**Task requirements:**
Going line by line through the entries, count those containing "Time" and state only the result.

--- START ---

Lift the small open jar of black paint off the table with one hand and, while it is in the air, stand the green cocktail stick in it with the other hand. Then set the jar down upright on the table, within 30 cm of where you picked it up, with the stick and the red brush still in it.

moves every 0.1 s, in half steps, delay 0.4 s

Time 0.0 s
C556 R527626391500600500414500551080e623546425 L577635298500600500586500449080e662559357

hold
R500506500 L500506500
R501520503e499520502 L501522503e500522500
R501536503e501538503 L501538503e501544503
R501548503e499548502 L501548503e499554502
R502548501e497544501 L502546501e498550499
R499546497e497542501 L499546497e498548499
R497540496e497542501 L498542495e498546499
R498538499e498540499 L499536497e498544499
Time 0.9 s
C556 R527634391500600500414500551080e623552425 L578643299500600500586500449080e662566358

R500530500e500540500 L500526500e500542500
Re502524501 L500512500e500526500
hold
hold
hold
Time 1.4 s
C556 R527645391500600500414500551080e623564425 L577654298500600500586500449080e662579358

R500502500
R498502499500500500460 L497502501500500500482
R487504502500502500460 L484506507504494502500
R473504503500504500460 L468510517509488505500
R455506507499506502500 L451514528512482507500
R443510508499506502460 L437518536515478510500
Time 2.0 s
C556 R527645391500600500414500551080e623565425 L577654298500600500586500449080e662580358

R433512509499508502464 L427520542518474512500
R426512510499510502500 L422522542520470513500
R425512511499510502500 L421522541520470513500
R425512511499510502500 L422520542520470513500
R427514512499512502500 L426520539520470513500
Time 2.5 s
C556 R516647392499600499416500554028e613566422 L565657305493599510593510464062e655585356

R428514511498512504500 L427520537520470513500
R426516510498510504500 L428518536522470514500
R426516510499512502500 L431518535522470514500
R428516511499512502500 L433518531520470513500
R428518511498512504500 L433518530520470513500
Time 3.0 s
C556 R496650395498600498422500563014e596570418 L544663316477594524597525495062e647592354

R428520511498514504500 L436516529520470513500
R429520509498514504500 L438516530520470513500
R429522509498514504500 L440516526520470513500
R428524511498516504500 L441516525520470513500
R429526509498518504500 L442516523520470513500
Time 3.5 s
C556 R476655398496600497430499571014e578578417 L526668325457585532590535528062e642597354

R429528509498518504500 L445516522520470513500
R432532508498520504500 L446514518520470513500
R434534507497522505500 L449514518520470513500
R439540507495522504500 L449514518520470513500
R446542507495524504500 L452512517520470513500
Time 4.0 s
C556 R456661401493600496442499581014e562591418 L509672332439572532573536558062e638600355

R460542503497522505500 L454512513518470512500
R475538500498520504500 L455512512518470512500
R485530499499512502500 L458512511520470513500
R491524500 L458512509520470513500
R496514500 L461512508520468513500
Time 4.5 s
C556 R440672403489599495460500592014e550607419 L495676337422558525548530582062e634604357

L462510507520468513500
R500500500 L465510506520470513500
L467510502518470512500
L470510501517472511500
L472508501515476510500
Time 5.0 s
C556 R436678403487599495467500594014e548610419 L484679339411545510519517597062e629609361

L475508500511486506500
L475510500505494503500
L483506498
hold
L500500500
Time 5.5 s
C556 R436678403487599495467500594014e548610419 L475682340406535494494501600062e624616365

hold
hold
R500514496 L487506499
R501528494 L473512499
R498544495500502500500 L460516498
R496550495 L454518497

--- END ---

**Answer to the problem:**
11